Optimism was fuelled on both fronts before the weekend, though the timing for an agreement by US lawmakers on preventing automatic tax increases and spending cuts worth about $US607 billion set to kick in on January 1 remains more open-ended.
Officials from the White House and Congress will resume negotiations this week. US President Barack Obama said on November 18 he was "confident" a new US budget deal would be reached.
Meanwhile, EU commissioner Olli Rehn on Thursday said he saw no reason a deal on Greece could not be concluded tomorrow, when eurozone finance ministers, the International Monetary Fund and the European Central Bank meet again.
Greek Finance Minister Yannis Stournaras expressed confidence the IMF would ease earlier deficit targets imposed on the debt-stricken nation, opening the door to the transfer of more funds.
"It's a done deal," Stournaras told reporters in Brussels on Friday after meeting with EU officials and IMF Managing Director Christine Lagarde, Bloomberg reported.
Commitment to resolving budgetary and debt issues that risk hampering US and European economies bolstered stocks last week.
In the Thanksgiving holiday shortened week in the US, the Dow Jones Industrial Average gained 3.3%, the Standard & Poor's 500 advanced 3.6% and the Nasdaq Composite climbed 4%.
In the past five days, the benchmark Stoxx Europe 600 Index rose 4%. It is the first time the gauge has gained every day of the week since July 1, 2011, according to Bloomberg.
The advance in European stock prices came even though EU leaders struggled to see eye to eye in talks about the next seven-year budget for the region and a two-day meeting late last week ended in failure.
European Council president Herman Van Rompuy said they decided to abandon the special summit on the 2014-20 EU budget, worth about one trillion euros, and would try to reach a compromise early next year, according to Reuters.
On the US economic front in the days ahead, investors will eye the latest reports on durable goods orders and consumer confidence on Tuesday, weekly jobless claims on Thursday, the Chicago Purchasing Managers Index and personal income and outlays on Friday.
The Federal Reserve's beige book is due on Wednesday.
Also, three reports on the housing market might confirm the recent data indicating strength and optimism in this industry's pace of recovery.
The S&P/Case-Shiller home price index for September, due Tuesday, is expected to show the eighth straight month of increases, while new home sales for October, due Wednesday, and October pending home sales data, due out on Thursday, are also expected to show a stronger housing market, according to Reuters.
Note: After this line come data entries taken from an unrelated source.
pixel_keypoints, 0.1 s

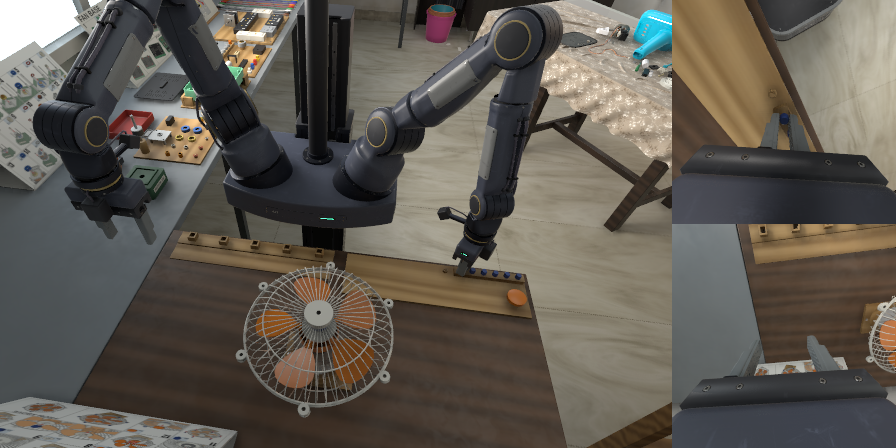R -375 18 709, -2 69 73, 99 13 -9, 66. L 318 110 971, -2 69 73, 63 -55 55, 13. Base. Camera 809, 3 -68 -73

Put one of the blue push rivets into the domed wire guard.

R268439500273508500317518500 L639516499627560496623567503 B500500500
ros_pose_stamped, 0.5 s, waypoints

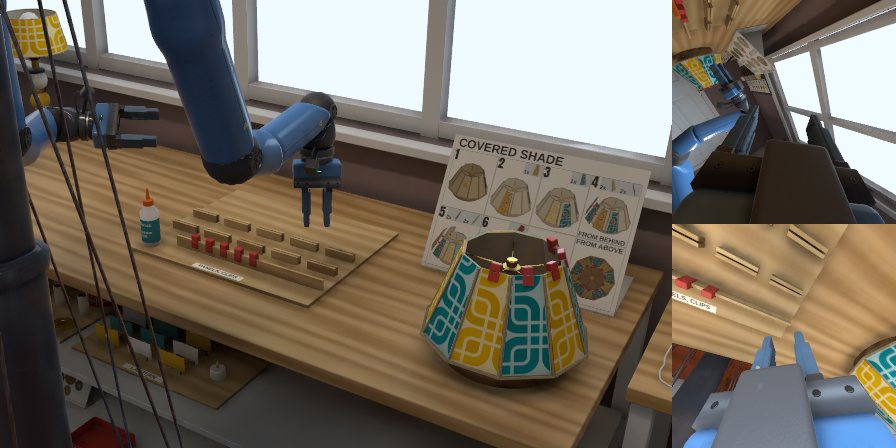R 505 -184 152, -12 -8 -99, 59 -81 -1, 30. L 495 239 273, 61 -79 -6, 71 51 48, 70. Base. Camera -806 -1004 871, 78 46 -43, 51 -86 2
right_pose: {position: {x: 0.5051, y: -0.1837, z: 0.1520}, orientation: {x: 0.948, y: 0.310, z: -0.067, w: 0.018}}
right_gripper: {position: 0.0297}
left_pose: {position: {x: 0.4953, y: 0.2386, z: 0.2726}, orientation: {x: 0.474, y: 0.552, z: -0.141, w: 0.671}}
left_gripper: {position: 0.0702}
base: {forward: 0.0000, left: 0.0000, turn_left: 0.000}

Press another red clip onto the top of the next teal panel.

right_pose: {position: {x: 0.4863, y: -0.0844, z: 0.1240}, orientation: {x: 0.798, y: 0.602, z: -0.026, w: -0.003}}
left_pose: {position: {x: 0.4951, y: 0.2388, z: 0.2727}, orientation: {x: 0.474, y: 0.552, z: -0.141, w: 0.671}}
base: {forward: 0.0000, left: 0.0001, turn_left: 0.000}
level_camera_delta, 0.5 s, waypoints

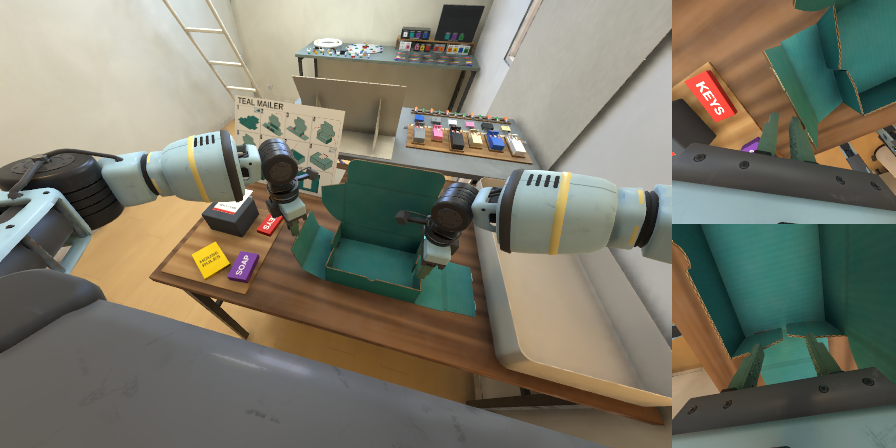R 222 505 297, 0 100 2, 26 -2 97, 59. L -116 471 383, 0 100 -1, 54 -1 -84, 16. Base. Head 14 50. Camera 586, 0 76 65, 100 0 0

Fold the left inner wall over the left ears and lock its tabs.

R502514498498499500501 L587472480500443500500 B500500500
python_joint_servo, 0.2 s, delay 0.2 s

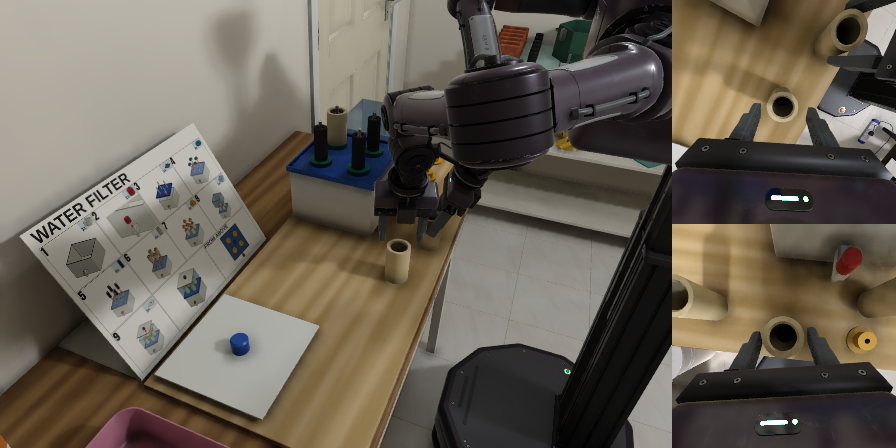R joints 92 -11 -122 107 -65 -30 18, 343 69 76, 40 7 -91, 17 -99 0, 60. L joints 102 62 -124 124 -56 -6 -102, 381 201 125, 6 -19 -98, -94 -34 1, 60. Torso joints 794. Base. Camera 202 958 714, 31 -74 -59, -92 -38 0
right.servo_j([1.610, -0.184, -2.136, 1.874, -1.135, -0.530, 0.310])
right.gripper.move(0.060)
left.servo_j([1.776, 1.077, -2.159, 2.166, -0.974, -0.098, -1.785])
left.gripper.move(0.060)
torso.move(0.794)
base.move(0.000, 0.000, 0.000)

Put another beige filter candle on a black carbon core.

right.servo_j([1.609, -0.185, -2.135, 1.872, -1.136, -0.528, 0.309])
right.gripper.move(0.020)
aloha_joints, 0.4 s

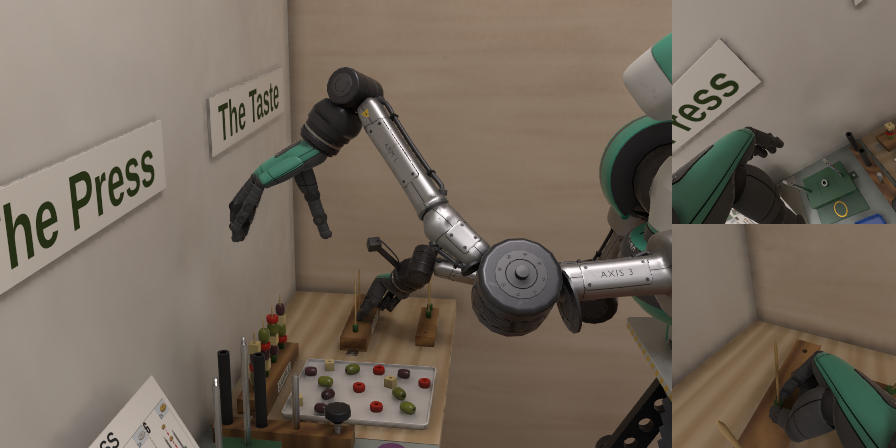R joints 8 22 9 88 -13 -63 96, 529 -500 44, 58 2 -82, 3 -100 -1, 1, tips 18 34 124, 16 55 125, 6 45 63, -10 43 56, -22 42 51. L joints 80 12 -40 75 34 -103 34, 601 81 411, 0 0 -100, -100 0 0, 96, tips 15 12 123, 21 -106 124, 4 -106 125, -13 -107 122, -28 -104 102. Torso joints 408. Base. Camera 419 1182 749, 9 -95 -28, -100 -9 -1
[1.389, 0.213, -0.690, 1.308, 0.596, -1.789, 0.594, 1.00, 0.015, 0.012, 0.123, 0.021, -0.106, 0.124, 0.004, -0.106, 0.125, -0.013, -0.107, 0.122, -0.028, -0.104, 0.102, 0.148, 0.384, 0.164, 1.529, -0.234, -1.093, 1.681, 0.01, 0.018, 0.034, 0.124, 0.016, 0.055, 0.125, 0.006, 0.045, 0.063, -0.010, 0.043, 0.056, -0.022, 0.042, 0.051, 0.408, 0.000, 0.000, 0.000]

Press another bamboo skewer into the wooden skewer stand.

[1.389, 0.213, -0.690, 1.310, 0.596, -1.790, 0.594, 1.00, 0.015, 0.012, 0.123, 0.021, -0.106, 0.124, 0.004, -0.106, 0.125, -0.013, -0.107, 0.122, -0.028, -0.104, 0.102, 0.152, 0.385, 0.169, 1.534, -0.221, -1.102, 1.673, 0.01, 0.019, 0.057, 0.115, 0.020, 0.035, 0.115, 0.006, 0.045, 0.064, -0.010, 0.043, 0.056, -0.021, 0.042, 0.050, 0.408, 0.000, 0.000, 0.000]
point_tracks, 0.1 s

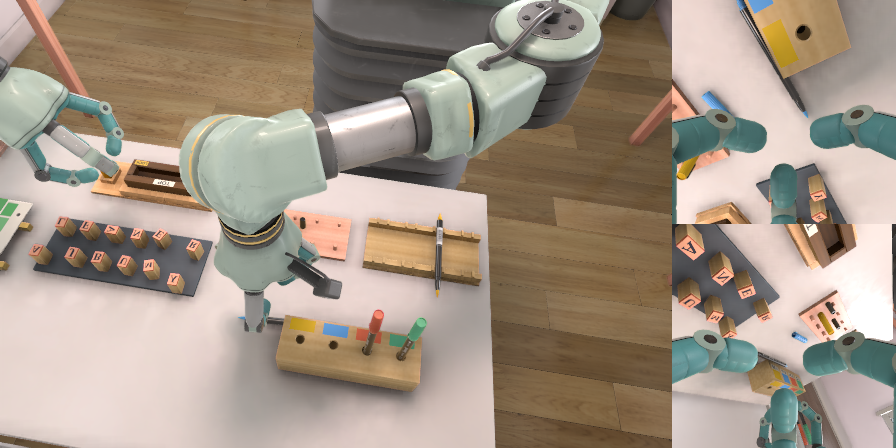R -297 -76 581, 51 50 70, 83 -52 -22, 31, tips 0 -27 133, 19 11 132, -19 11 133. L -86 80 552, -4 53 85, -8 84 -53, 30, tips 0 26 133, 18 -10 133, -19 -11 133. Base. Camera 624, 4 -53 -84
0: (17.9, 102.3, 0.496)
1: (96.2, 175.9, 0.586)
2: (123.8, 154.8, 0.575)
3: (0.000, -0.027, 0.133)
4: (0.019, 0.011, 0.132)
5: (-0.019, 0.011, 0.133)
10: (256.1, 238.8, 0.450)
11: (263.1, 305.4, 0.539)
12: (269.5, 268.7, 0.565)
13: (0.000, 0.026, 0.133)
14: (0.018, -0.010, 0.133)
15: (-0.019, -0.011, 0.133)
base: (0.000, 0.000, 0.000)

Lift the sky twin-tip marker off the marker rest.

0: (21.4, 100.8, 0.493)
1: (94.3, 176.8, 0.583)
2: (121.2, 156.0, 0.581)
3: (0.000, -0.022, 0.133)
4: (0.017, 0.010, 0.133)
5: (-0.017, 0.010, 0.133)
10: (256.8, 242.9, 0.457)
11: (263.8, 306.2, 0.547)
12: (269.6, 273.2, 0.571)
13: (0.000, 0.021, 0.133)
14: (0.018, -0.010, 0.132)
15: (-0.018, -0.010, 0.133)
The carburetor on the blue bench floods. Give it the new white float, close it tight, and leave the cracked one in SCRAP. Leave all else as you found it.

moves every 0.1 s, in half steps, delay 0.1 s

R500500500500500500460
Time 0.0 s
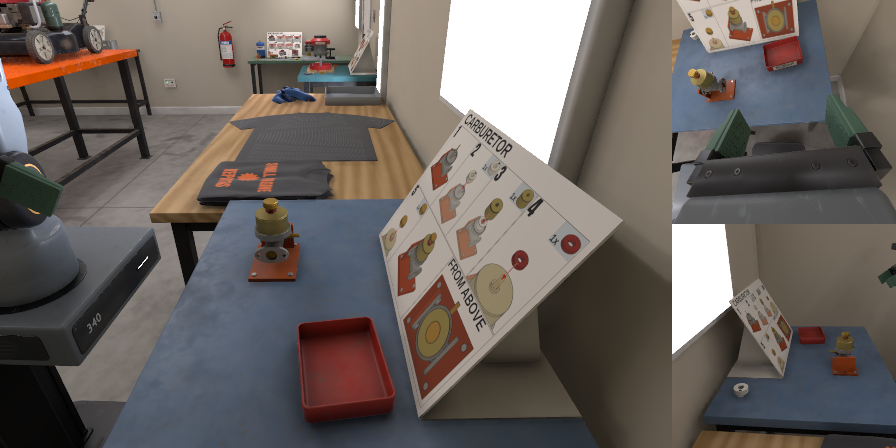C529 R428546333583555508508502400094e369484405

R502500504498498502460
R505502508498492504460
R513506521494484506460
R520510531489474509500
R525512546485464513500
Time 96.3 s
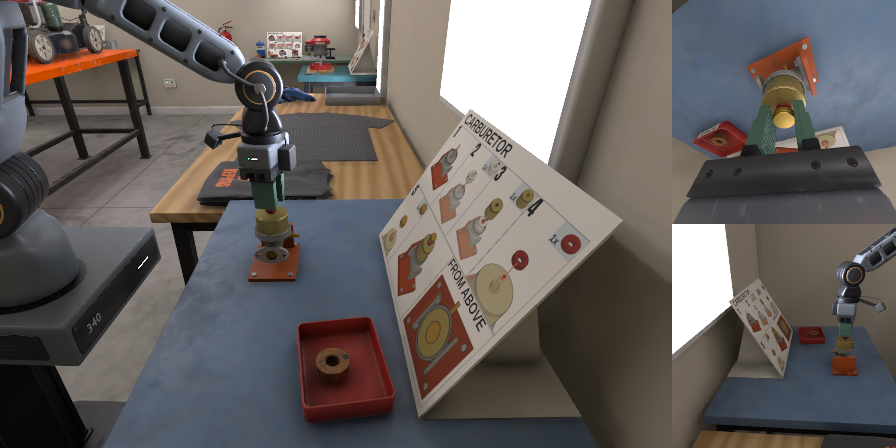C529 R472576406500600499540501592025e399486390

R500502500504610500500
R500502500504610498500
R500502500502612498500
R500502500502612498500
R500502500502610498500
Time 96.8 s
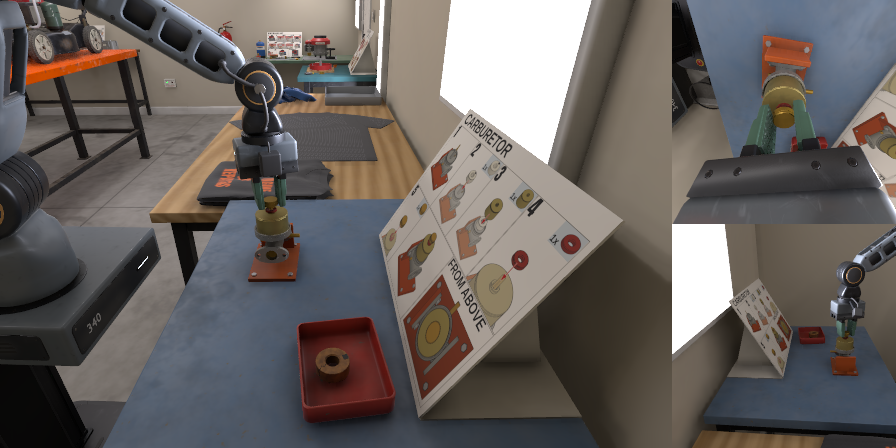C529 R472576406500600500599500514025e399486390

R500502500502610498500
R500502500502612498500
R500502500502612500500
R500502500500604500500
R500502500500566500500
The US Treasury is set to auction $US35 billion of two-year notes on Tuesday, $US35 billion of five-year securities Wednesday and $US29 billion of seven-year debt on Thursday.
The first clues on how retailers fared on Black Friday, the day after Thanksgiving, will also provide a helpful indicator on the state of the American consumer. The National Retail Federation predicts sales during the holiday season to increase 4.1% this year, down from last year's 5.6% growth.
On Friday, Europe offered some surprisingly good economic news. The Ifo institute's business climate index unexpectedly rose, climbing to 101.4 in November from 100 in October, the first increase in eight months.
That helped the euro finish what had already been a good week on an even more positive note, rising 1.8% against the greenback and climbing 3.2% against the Japanese yen in the past five days.
"Certainly, sentiment towards euro has changed," Camilla Sutton, chief currency strategist in Toronto at Bank of Nova Scotia, told Bloomberg News. The euro "rallied slightly again after we got German confidence numbers, which highlighted better-than-expected business sentiment".